The Physics Room is a non-commercial contemporary art gallery in Christchurch, New Zealand, described as "one of the country's best-known contemporary experiential art spaces". It is primarily funded by Creative New Zealand, one of four contemporary art spaces thus funded since the mid-1990s (the others are the Blue Oyster Art Project Space, Artspace NZ, and Enjoy). The Gallery is overseen by a charitable trust governed by a board of trustees.

The Physics Room began in 1992 as the South Island Art Projects, based at the Christchurch Arts Centre, which organised exhibitions in other galleries, published a newsletter, and hosted visiting artists and speakers. In 1996 the Physics Room Trust was formed, and opened a gallery and office in the former Canterbury College Physics Room building. Since opening, it has facilitated exhibitions, publications, offsite projects and residencies that promote contemporary art and critical discourse.
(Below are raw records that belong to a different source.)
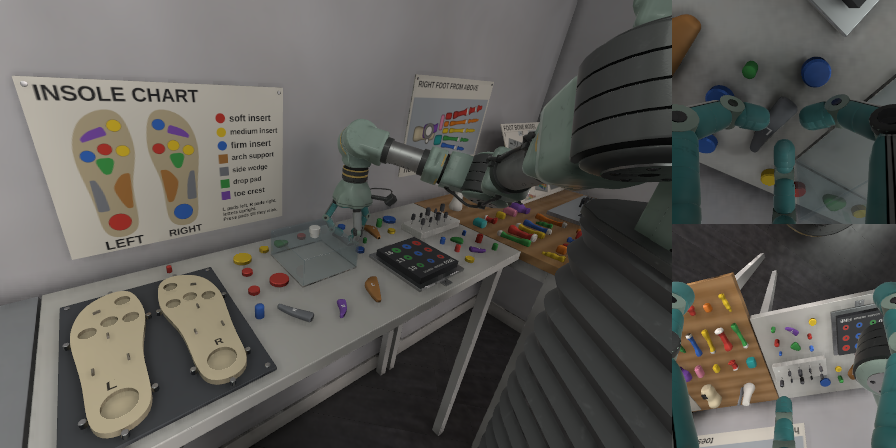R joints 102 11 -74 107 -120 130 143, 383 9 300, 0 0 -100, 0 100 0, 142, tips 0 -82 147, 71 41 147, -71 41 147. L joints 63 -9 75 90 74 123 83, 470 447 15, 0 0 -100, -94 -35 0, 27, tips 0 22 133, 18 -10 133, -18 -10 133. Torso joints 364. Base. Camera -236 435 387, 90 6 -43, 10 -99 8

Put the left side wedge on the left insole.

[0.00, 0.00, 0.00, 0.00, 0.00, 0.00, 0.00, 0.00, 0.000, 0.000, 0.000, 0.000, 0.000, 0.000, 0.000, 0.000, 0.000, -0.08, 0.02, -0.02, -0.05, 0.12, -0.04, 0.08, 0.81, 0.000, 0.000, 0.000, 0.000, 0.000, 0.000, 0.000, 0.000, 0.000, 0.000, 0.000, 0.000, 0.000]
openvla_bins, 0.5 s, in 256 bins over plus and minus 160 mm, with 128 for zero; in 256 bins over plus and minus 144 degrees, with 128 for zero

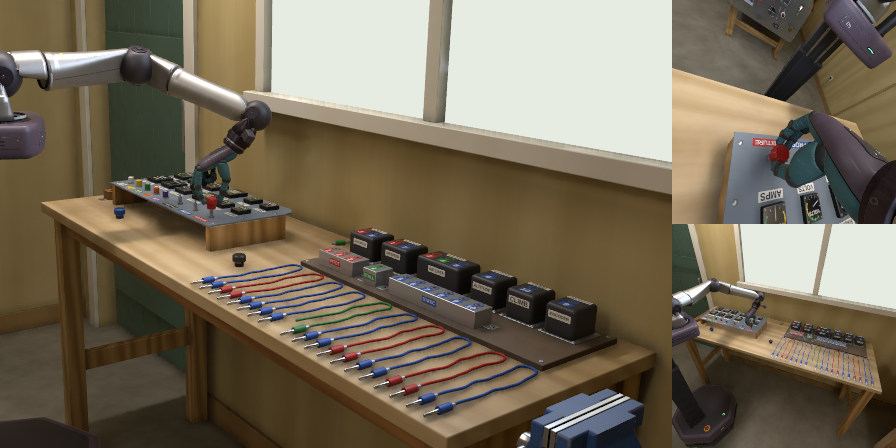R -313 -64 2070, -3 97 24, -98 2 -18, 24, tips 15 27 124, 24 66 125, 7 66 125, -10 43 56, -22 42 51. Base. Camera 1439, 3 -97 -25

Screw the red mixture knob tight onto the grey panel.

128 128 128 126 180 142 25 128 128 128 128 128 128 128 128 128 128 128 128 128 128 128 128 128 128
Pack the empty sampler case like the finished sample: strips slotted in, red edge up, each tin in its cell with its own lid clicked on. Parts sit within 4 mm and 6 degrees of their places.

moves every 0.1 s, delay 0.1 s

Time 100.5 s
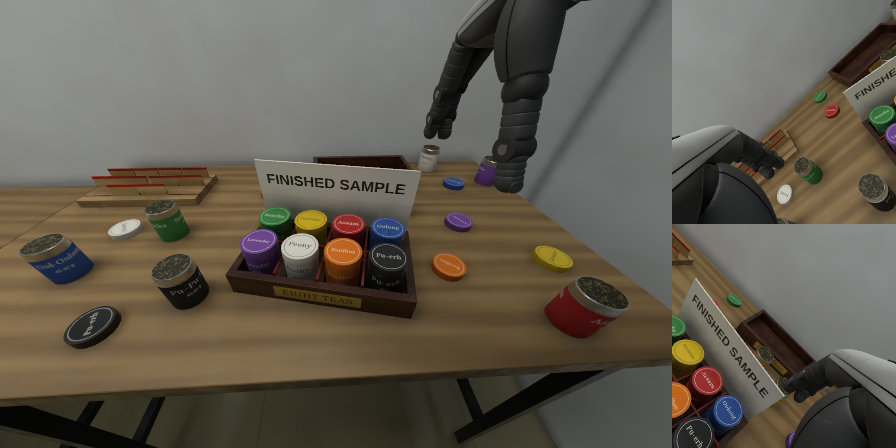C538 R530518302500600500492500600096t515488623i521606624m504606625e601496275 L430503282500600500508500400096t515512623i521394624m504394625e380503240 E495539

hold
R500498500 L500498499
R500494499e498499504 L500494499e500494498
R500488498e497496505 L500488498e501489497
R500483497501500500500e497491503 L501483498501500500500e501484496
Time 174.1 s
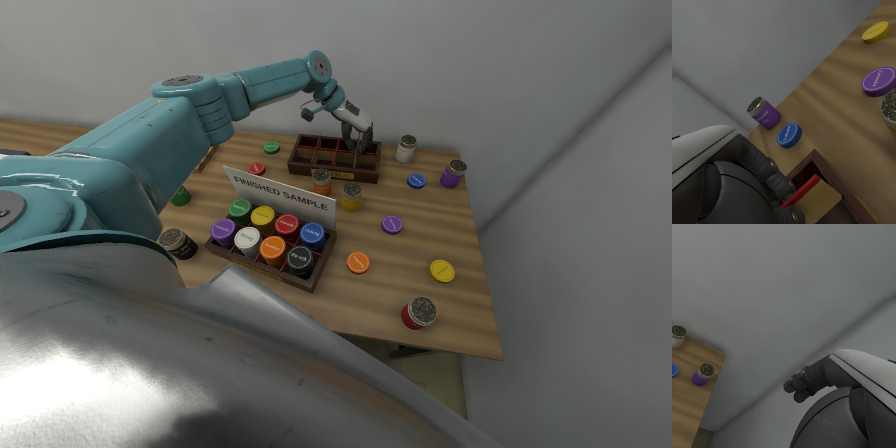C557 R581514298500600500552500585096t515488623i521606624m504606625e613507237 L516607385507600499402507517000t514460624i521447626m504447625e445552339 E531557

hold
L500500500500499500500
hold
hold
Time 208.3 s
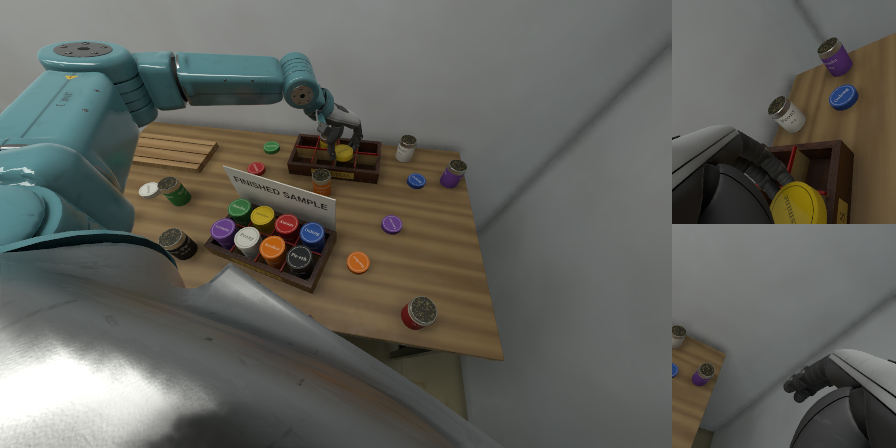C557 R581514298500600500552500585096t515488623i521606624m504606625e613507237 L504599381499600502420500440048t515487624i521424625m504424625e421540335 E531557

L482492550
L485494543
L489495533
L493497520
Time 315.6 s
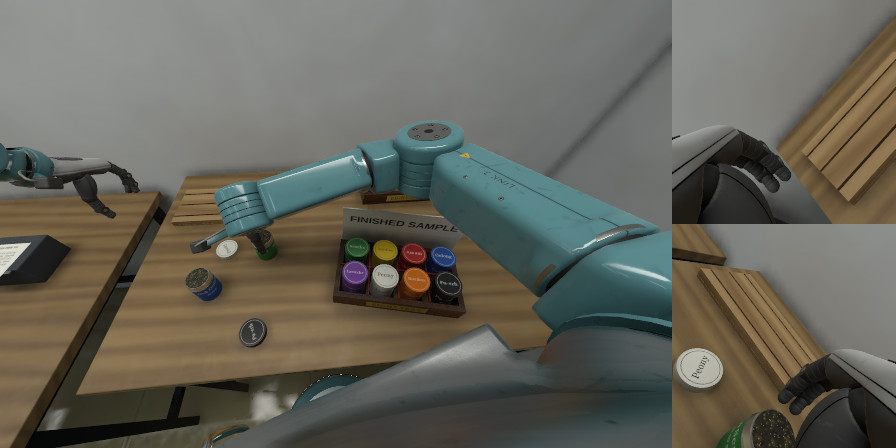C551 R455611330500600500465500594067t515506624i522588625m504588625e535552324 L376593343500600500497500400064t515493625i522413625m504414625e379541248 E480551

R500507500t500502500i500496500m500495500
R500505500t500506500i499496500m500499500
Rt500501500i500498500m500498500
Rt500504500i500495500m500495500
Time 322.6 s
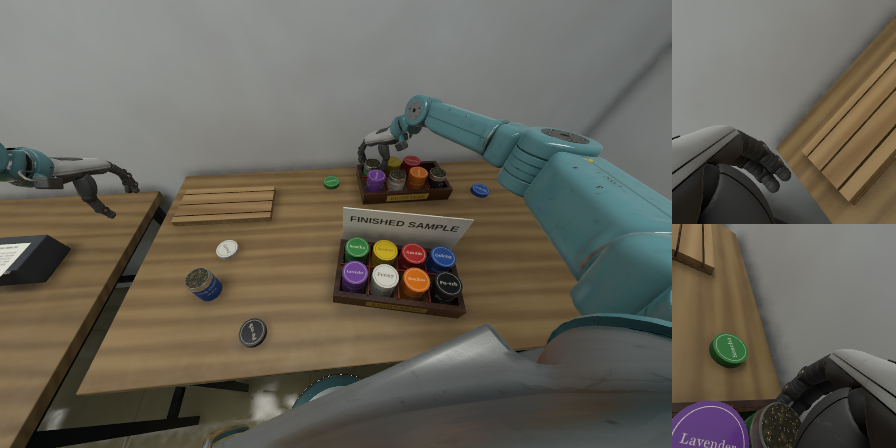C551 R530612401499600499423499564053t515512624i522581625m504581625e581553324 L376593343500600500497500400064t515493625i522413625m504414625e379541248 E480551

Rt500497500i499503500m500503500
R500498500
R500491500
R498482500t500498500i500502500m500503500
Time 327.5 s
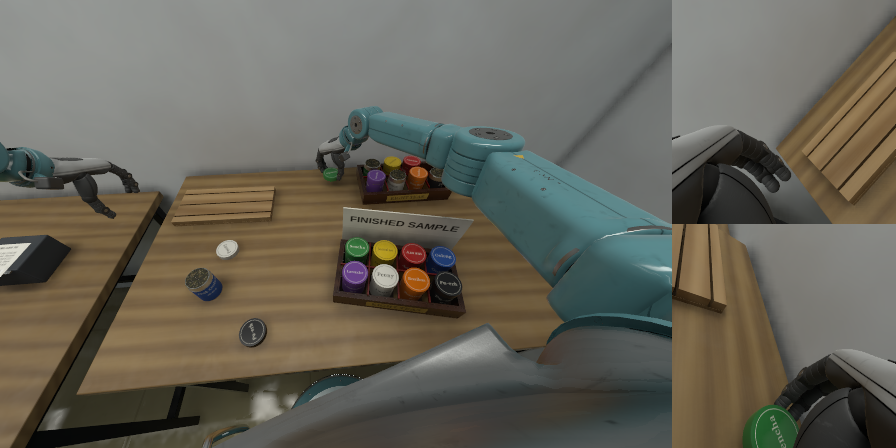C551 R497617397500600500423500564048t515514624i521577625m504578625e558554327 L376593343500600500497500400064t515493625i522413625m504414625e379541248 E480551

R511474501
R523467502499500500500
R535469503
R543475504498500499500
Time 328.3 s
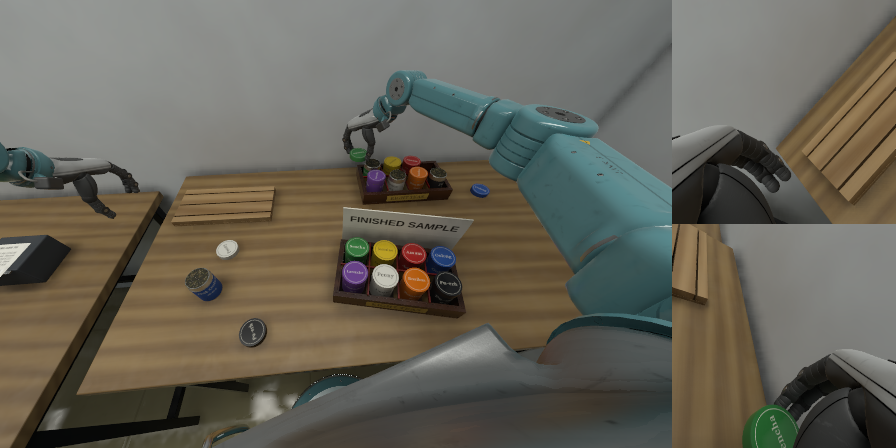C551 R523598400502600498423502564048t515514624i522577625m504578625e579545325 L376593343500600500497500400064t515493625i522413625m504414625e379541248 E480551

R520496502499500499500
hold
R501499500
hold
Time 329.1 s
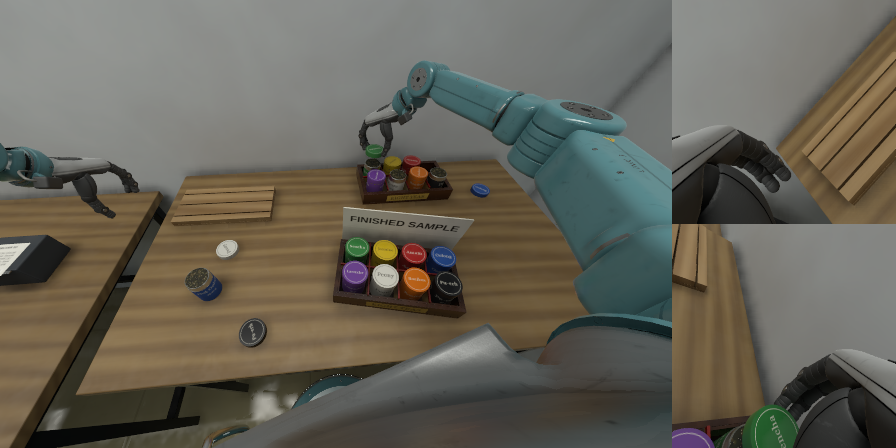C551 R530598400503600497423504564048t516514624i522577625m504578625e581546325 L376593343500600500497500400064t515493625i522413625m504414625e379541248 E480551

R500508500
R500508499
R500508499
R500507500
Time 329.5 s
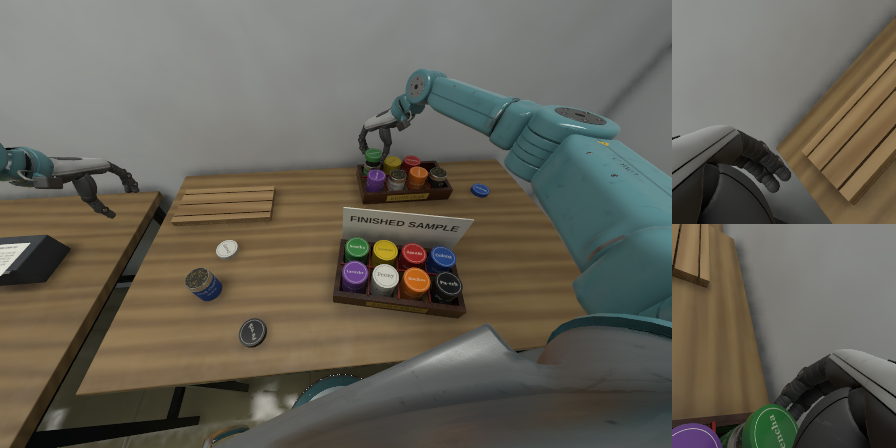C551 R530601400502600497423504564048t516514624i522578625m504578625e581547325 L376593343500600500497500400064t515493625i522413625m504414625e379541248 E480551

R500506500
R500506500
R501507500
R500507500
In 1999 it moved from the Arts Centre into a larger gallery space in the Old Post Office Building on 209 Tuam Street. The Christchurch earthquakes forced a temporary relocation to Sandyford Street in Sydenham under recently appointed director Stephen Cleland. In 2013 the gallery returned to 209 Tuam Street with new director Melanie Oliver, formerly of Enjoy and the Govett-Brewster Gallery. Oliver left in 2016 to become Senior Curator at the Dowse, and was succeeded by Jamie Hanton, former director of the Blue Oyster in Dunedin, who was director between 2016 and 2021. In January 2018 the gallery relocated temporarily to 49–59 Worcester Boulevard. Abby Cunnane was director between 2021 and 2024.

In January 2020 the gallery relocated permanently to the Registry Additions building in the Christchurch Arts Centre. The current director is James Tapsell-Kururangi.